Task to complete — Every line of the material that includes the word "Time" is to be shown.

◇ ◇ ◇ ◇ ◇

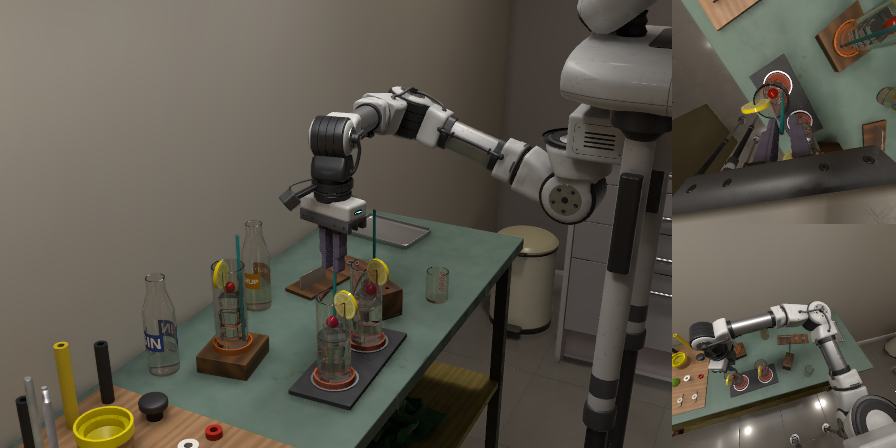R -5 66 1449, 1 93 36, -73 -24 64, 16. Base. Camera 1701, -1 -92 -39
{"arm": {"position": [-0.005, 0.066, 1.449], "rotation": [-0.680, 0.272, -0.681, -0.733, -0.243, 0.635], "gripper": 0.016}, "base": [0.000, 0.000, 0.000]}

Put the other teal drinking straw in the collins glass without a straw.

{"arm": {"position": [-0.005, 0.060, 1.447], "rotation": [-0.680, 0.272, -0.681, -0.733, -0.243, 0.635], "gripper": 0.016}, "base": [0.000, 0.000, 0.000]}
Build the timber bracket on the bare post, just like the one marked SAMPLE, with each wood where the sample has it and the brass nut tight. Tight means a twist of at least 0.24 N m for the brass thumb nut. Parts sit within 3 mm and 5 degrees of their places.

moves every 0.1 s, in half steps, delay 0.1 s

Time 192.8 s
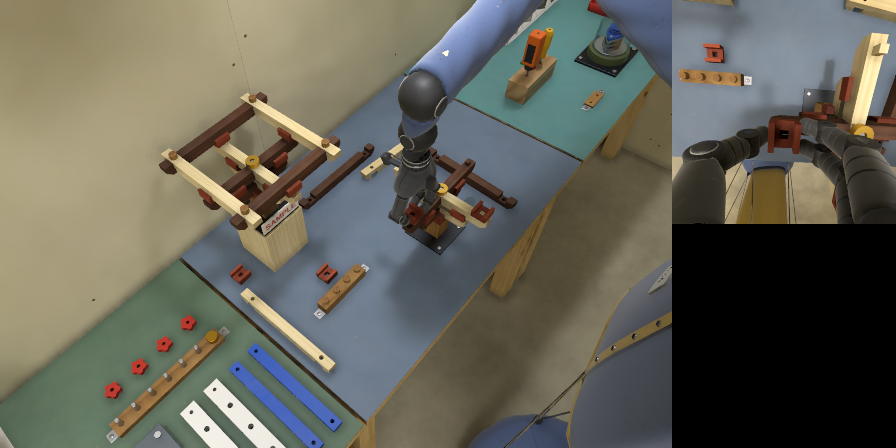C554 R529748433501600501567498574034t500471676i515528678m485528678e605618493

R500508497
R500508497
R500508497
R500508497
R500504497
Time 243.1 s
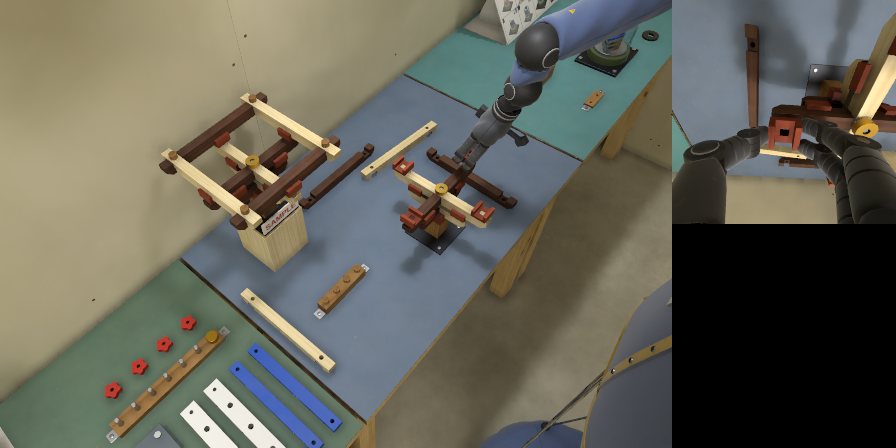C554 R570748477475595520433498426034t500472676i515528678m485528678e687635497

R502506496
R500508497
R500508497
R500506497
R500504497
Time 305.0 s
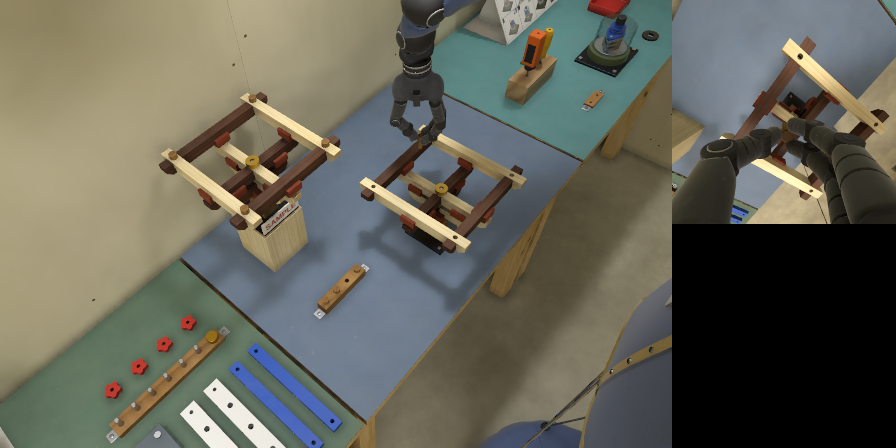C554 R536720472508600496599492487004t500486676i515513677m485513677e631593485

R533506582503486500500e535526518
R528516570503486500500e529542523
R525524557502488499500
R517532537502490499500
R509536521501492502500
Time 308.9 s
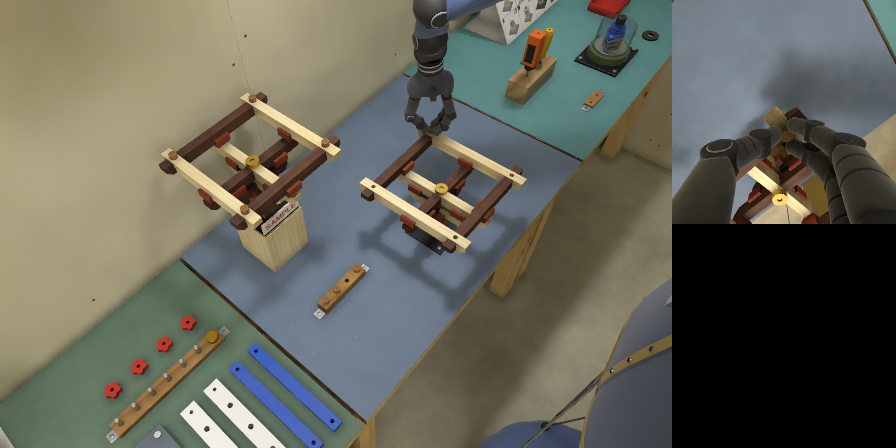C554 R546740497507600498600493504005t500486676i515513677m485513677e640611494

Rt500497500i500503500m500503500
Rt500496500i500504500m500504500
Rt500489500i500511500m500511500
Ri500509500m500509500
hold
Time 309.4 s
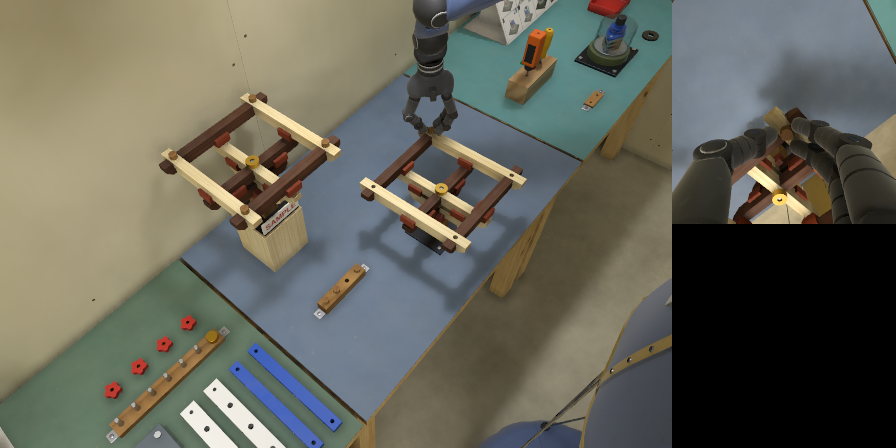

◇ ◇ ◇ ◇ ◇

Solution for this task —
Time 192.8 s
Time 243.1 s
Time 305.0 s
Time 308.9 s
Time 309.4 s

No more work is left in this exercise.